For the current marketing year, the MSP for maize is Rs 2400 per quintal, whereas farmers are being forced to sell maize at Rs 1200 to Rs 1800 per quintal. This has led to deep frustration among farmers.
The assumption that rising maize demand for ethanol would increase farmers’ income has proved incorrect. A major factor behind this is the Food Corporation of India (FCI) selling broken rice to ethanol producers. This rice, which cost more than Rs 4100 per quintal to produce, was first offered at Rs 3200 per quintal but found no buyers. Later, the price was slashed to Rs 2250 per quintal.
Overall, maize farmers are also being deprived of ethanol-related benefits. Unless ethanol prices are linked to proof of MSP payments by distilleries, farmers cannot expect better rates. But currently, there is no such policy.
Consumer-Level Challenges
The ethanol industry wants the blending ratio to be increased to 24%, but public perception is not favourable. Concerns about ethanol blending affecting mileage and engine performance have generated scepticism, raising questions about the programme’s long-term future.
Oil companies are procuring ethanol at cheaper rates, yet there has been no reduction in petrol prices for consumers. As a result, the public sees no direct benefit from ethanol blending. This situation is preventing the government from making major decisions on increasing blending levels. At the same time, the automobile industry is also not moving rapidly towards flex-fuel technology.
Sugarcane Farmers Also Left Out
The government claims that ethanol has benefitted sugarcane farmers. But farmers argue that sugar mills used to pay them at the State Advised Price (SAP) earlier, and that remains unchanged even today. The same holds true in FRP-based states. Although the government says ethanol has improved timely sugarcane payment, farmers have not received any direct share of ethanol revenue.

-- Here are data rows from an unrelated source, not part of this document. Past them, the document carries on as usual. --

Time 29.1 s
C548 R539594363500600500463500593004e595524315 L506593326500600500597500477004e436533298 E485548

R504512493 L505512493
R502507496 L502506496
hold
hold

In Uttar Pradesh, the leading sugarcane-producing state, sugarcane SAP remained freez in the last years. State governent has increased SAP for current crushing season(2025-26). Meanwhile, farmers have suffered from crop diseases and declining yields.
On one hand, maize farmers are compelled to sell produce at lower prices; on the other hand, sugarcane farmers have gained no separate direct benefit from ethanol. Consumers too have received no relief in fuel prices.
This is why neither farmers nor the public show enthusiasm for the ethanol program. These circumstances have emerged due to policy ambiguity.